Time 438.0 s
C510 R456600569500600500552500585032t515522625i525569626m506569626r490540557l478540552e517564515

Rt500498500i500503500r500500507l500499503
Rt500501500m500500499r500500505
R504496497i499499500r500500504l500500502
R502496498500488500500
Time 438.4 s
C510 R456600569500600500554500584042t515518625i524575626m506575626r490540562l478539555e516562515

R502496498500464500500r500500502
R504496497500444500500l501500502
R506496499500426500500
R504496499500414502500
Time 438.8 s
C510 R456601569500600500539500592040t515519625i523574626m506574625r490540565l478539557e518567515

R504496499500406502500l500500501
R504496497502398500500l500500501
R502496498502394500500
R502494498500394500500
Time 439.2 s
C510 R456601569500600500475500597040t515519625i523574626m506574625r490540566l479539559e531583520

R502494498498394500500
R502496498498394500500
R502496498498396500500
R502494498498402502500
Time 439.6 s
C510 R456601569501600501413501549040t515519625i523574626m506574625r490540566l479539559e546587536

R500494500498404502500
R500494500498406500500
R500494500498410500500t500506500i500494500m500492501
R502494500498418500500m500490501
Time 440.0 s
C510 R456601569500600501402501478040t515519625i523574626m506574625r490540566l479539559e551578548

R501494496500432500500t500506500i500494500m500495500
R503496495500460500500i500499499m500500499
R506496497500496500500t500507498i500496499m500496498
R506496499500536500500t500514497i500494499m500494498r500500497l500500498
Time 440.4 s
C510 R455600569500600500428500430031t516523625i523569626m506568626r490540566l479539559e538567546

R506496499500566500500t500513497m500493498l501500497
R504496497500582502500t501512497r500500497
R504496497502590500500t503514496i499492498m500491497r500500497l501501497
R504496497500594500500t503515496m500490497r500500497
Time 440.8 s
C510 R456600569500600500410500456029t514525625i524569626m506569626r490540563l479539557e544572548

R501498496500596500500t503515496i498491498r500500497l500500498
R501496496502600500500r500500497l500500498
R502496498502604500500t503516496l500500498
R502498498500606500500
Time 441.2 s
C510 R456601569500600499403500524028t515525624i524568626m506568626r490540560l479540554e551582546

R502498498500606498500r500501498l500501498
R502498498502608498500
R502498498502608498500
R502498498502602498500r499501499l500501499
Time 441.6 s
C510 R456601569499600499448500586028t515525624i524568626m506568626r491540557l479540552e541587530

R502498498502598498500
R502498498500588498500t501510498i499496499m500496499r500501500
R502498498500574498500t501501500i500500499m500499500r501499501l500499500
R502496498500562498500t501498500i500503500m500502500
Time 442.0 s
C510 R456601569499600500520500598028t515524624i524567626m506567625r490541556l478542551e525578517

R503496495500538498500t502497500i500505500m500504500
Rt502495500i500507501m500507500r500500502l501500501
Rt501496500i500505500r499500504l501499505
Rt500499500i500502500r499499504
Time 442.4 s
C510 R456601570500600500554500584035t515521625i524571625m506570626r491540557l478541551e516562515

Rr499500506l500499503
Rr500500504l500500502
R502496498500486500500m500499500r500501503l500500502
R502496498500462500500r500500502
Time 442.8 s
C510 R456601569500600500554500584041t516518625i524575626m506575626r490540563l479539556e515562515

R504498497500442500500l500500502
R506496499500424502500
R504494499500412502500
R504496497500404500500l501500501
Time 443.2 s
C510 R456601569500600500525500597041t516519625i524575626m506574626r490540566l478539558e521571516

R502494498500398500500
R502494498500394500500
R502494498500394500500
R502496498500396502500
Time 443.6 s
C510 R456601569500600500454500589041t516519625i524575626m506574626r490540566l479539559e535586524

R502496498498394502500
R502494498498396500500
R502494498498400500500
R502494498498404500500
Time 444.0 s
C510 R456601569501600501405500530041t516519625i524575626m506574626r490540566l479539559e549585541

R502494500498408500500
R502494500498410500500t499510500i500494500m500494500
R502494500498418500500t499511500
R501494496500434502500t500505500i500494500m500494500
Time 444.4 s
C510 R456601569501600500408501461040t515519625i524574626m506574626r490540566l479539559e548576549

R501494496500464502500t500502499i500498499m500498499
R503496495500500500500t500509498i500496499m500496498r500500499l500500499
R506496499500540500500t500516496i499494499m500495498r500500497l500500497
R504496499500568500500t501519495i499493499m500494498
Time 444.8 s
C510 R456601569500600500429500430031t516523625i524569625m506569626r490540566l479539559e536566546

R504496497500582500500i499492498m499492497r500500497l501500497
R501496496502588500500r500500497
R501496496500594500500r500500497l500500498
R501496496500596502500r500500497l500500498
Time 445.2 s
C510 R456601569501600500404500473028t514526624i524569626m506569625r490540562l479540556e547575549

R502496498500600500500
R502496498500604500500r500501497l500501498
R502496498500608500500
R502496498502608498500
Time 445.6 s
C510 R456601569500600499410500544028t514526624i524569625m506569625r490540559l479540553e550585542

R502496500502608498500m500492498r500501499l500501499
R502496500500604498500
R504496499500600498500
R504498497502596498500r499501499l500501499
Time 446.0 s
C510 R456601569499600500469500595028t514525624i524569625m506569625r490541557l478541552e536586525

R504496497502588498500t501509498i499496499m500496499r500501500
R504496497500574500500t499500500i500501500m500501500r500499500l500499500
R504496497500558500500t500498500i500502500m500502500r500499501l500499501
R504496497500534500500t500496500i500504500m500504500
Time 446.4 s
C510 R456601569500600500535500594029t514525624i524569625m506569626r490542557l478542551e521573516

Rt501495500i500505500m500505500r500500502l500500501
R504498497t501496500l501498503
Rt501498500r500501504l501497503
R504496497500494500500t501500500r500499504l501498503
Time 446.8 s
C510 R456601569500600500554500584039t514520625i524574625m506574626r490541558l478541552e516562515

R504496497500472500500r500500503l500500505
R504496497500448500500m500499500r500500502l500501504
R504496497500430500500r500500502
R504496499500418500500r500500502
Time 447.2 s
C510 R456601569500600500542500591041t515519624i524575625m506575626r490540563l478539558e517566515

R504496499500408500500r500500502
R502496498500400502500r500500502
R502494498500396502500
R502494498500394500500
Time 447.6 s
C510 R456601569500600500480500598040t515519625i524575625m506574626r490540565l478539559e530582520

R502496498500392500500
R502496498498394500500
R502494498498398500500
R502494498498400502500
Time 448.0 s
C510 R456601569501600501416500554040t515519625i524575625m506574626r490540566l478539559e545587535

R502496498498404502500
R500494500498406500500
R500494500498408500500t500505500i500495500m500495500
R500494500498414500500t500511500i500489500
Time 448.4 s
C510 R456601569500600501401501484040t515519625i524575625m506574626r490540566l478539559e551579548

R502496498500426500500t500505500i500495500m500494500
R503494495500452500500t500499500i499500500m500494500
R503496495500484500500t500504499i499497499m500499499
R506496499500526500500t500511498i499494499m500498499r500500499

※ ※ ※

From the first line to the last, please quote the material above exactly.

Time 438.0 s
C510 R456600569500600500552500585032t515522625i525569626m506569626r490540557l478540552e517564515

Rt500498500i500503500r500500507l500499503
Rt500501500m500500499r500500505
R504496497i499499500r500500504l500500502
R502496498500488500500
Time 438.4 s
C510 R456600569500600500554500584042t515518625i524575626m506575626r490540562l478539555e516562515

R502496498500464500500r500500502
R504496497500444500500l501500502
R506496499500426500500
R504496499500414502500
Time 438.8 s
C510 R456601569500600500539500592040t515519625i523574626m506574625r490540565l478539557e518567515

R504496499500406502500l500500501
R504496497502398500500l500500501
R502496498502394500500
R502494498500394500500
Time 439.2 s
C510 R456601569500600500475500597040t515519625i523574626m506574625r490540566l479539559e531583520

R502494498498394500500
R502496498498394500500
R502496498498396500500
R502494498498402502500
Time 439.6 s
C510 R456601569501600501413501549040t515519625i523574626m506574625r490540566l479539559e546587536

R500494500498404502500
R500494500498406500500
R500494500498410500500t500506500i500494500m500492501
R502494500498418500500m500490501
Time 440.0 s
C510 R456601569500600501402501478040t515519625i523574626m506574625r490540566l479539559e551578548

R501494496500432500500t500506500i500494500m500495500
R503496495500460500500i500499499m500500499
R506496497500496500500t500507498i500496499m500496498
R506496499500536500500t500514497i500494499m500494498r500500497l500500498
Time 440.4 s
C510 R455600569500600500428500430031t516523625i523569626m506568626r490540566l479539559e538567546

R506496499500566500500t500513497m500493498l501500497
R504496497500582502500t501512497r500500497
R504496497502590500500t503514496i499492498m500491497r500500497l501501497
R504496497500594500500t503515496m500490497r500500497
Time 440.8 s
C510 R456600569500600500410500456029t514525625i524569626m506569626r490540563l479539557e544572548

R501498496500596500500t503515496i498491498r500500497l500500498
R501496496502600500500r500500497l500500498
R502496498502604500500t503516496l500500498
R502498498500606500500
Time 441.2 s
C510 R456601569500600499403500524028t515525624i524568626m506568626r490540560l479540554e551582546

R502498498500606498500r500501498l500501498
R502498498502608498500
R502498498502608498500
R502498498502602498500r499501499l500501499
Time 441.6 s
C510 R456601569499600499448500586028t515525624i524568626m506568626r491540557l479540552e541587530

R502498498502598498500
R502498498500588498500t501510498i499496499m500496499r500501500
R502498498500574498500t501501500i500500499m500499500r501499501l500499500
R502496498500562498500t501498500i500503500m500502500
Time 442.0 s
C510 R456601569499600500520500598028t515524624i524567626m506567625r490541556l478542551e525578517

R503496495500538498500t502497500i500505500m500504500
Rt502495500i500507501m500507500r500500502l501500501
Rt501496500i500505500r499500504l501499505
Rt500499500i500502500r499499504
Time 442.4 s
C510 R456601570500600500554500584035t515521625i524571625m506570626r491540557l478541551e516562515

Rr499500506l500499503
Rr500500504l500500502
R502496498500486500500m500499500r500501503l500500502
R502496498500462500500r500500502
Time 442.8 s
C510 R456601569500600500554500584041t516518625i524575626m506575626r490540563l479539556e515562515

R504498497500442500500l500500502
R506496499500424502500
R504494499500412502500
R504496497500404500500l501500501
Time 443.2 s
C510 R456601569500600500525500597041t516519625i524575626m506574626r490540566l478539558e521571516

R502494498500398500500
R502494498500394500500
R502494498500394500500
R502496498500396502500
Time 443.6 s
C510 R456601569500600500454500589041t516519625i524575626m506574626r490540566l479539559e535586524

R502496498498394502500
R502494498498396500500
R502494498498400500500
R502494498498404500500
Time 444.0 s
C510 R456601569501600501405500530041t516519625i524575626m506574626r490540566l479539559e549585541

R502494500498408500500
R502494500498410500500t499510500i500494500m500494500
R502494500498418500500t499511500
R501494496500434502500t500505500i500494500m500494500
Time 444.4 s
C510 R456601569501600500408501461040t515519625i524574626m506574626r490540566l479539559e548576549

R501494496500464502500t500502499i500498499m500498499
R503496495500500500500t500509498i500496499m500496498r500500499l500500499
R506496499500540500500t500516496i499494499m500495498r500500497l500500497
R504496499500568500500t501519495i499493499m500494498
Time 444.8 s
C510 R456601569500600500429500430031t516523625i524569625m506569626r490540566l479539559e536566546

R504496497500582500500i499492498m499492497r500500497l501500497
R501496496502588500500r500500497
R501496496500594500500r500500497l500500498
R501496496500596502500r500500497l500500498
Time 445.2 s
C510 R456601569501600500404500473028t514526624i524569626m506569625r490540562l479540556e547575549

R502496498500600500500
R502496498500604500500r500501497l500501498
R502496498500608500500
R502496498502608498500
Time 445.6 s
C510 R456601569500600499410500544028t514526624i524569625m506569625r490540559l479540553e550585542

R502496500502608498500m500492498r500501499l500501499
R502496500500604498500
R504496499500600498500
R504498497502596498500r499501499l500501499
Time 446.0 s
C510 R456601569499600500469500595028t514525624i524569625m506569625r490541557l478541552e536586525

R504496497502588498500t501509498i499496499m500496499r500501500
R504496497500574500500t499500500i500501500m500501500r500499500l500499500
R504496497500558500500t500498500i500502500m500502500r500499501l500499501
R504496497500534500500t500496500i500504500m500504500
Time 446.4 s
C510 R456601569500600500535500594029t514525624i524569625m506569626r490542557l478542551e521573516

Rt501495500i500505500m500505500r500500502l500500501
R504498497t501496500l501498503
Rt501498500r500501504l501497503
R504496497500494500500t501500500r500499504l501498503
Time 446.8 s
C510 R456601569500600500554500584039t514520625i524574625m506574626r490541558l478541552e516562515

R504496497500472500500r500500503l500500505
R504496497500448500500m500499500r500500502l500501504
R504496497500430500500r500500502
R504496499500418500500r500500502
Time 447.2 s
C510 R456601569500600500542500591041t515519624i524575625m506575626r490540563l478539558e517566515

R504496499500408500500r500500502
R502496498500400502500r500500502
R502494498500396502500
R502494498500394500500
Time 447.6 s
C510 R456601569500600500480500598040t515519625i524575625m506574626r490540565l478539559e530582520

R502496498500392500500
R502496498498394500500
R502494498498398500500
R502494498498400502500
Time 448.0 s
C510 R456601569501600501416500554040t515519625i524575625m506574626r490540566l478539559e545587535

R502496498498404502500
R500494500498406500500
R500494500498408500500t500505500i500495500m500495500
R500494500498414500500t500511500i500489500
Time 448.4 s
C510 R456601569500600501401501484040t515519625i524575625m506574626r490540566l478539559e551579548

R502496498500426500500t500505500i500495500m500494500
R503494495500452500500t500499500i499500500m500494500
R503496495500484500500t500504499i499497499m500499499
R506496499500526500500t500511498i499494499m500498499r500500499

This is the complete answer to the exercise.